Tanta nação sem estado, sem país, tanto rebelde com causa mas sem casa. O silêncio internacional leva-nos a ignorar lutas esquecidas e autonomias adiadas, a independência não é um dado adquirido, existem dezenas de povos que ainda sonham decidir o seu destino… outros vivem na angústia de fronteiras artificiais e coloniais (África), uns tantos com fronteiras conquistadas pela 1ª e 2ª Grande Guerra na Europa, outros anexados pela China (ou em vias de como Taiwan), a divisão artificial da Índia, Paquistão, Bangladeche (Ásia). Uns irão conseguir libertar-se dessas divisões artificiais e a maioria só com novas guerras poderá almejar a tanto.

A ONU reconhece apenas 16 territórios não-autónomos: Anguila, Bermudas, Gibraltar, Guam, Ilhas Caimão, Malvinas, Turcos e Caicos, Ilhas Virgens Britânicas, Ilhas Virgens (EUA), Monserrate, Nova Caledónia, Pitcairn, Sara Ocidental, Samoa Americana, Santa Helena e Toquelau.

A realidade e o pragmatismo alertam-nos para comparar os países que há 50 anos, ou menos, conquistaram a independência e a sua situação atual.
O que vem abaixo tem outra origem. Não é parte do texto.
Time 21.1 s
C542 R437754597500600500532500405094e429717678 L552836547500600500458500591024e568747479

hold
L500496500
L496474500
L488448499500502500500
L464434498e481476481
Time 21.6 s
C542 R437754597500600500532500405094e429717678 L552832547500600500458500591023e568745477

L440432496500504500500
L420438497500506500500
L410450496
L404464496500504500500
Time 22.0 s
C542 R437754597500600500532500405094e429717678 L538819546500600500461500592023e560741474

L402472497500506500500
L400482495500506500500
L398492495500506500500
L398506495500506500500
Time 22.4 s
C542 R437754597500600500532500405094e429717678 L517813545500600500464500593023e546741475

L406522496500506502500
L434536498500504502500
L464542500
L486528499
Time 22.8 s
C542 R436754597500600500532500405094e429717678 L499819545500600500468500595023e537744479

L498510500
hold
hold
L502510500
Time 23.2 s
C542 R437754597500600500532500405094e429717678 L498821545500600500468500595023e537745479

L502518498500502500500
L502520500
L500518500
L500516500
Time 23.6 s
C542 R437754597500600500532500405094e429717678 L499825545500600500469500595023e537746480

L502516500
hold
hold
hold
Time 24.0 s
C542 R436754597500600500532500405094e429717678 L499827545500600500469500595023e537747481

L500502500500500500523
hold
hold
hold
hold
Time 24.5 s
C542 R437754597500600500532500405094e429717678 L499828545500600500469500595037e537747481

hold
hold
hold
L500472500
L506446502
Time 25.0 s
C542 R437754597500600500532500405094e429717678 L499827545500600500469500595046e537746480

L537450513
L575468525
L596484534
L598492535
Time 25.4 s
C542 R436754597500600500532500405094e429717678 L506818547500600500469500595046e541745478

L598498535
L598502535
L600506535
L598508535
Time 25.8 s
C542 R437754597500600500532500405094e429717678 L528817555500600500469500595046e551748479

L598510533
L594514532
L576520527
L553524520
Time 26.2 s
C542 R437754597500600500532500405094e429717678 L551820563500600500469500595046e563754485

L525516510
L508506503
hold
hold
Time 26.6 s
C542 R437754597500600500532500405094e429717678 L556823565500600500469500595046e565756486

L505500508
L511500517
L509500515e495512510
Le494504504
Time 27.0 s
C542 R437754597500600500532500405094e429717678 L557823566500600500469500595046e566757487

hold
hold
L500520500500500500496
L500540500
Basta olhar para as antigas colónias. Podem ter obtido independência, sem grande melhoria económica, social, de justiça ou equidade. Nalguns casos, lutas tribais, guerras civis, corrupção, nepotismo e ditaduras trouxeram mais do mesmo ou pior. O mundo ocidental explora as riquezas e empobrece estes países independentes, elites dominantes que mais não fazem do que fartar-se (lembro Angola e Timor).

A independência vale sempre a pena, são os países, quem dentre os seus, escolhe os algozes. Se um dia os Açores se independentizam (totalmente ou em federação), o que mudaria? As moscas, e pouco mais.

A grande riqueza da terra, mares e ares seria espoliada pelos que detêm o poder económico e nas nove ilhas há pouca massa crítica. Iríamos substituir uns colonizadores por nativos, não menos exploradores, sem que a riqueza fosse distribuída igualmente. Os grupos económicos locais estariam em posição privilegiada para tomarem as rédeas do poder, do comércio à banca, transportes, energia. Nada me garante (pelo que conheço) que não fossem mais tiranos do que os atuais (subjugados a Lisboa) com a sede de vingança de humilhações de 500 anos, nada augura que fossem mais justos, equitativos, menos discriminatórios.

Quase ninguém fala em independência e menos ainda a desejam, mas deviam. Não é pelos 1500 km que nos separam, mas pela diferença de paradigmas, o ritmo cadenciado, ondas e marés.A identidade insular é distinta da portuguesa e europeia e para se cumprir falta a vivência de uma autonomia plena que corte as amarras. Se não fosse a bandeira azul com estrelas no aeroporto e o Euro, ninguém sabia que estamos na Europa. Pertence o arquipélago à Europa por mera e fortuita coincidência geopolítica, mas a alma das ilhas está equidistante de Américas e Europa. Todos sabemos que não há autonomia sem dinheiro e quando há dinheiro a autonomia é só para alguns, como aconteceu no rico Timor onde uma pequena elite vive desafogada e a população faminta como no tempo colonial. Ainda vou naturalizar-me açoriano!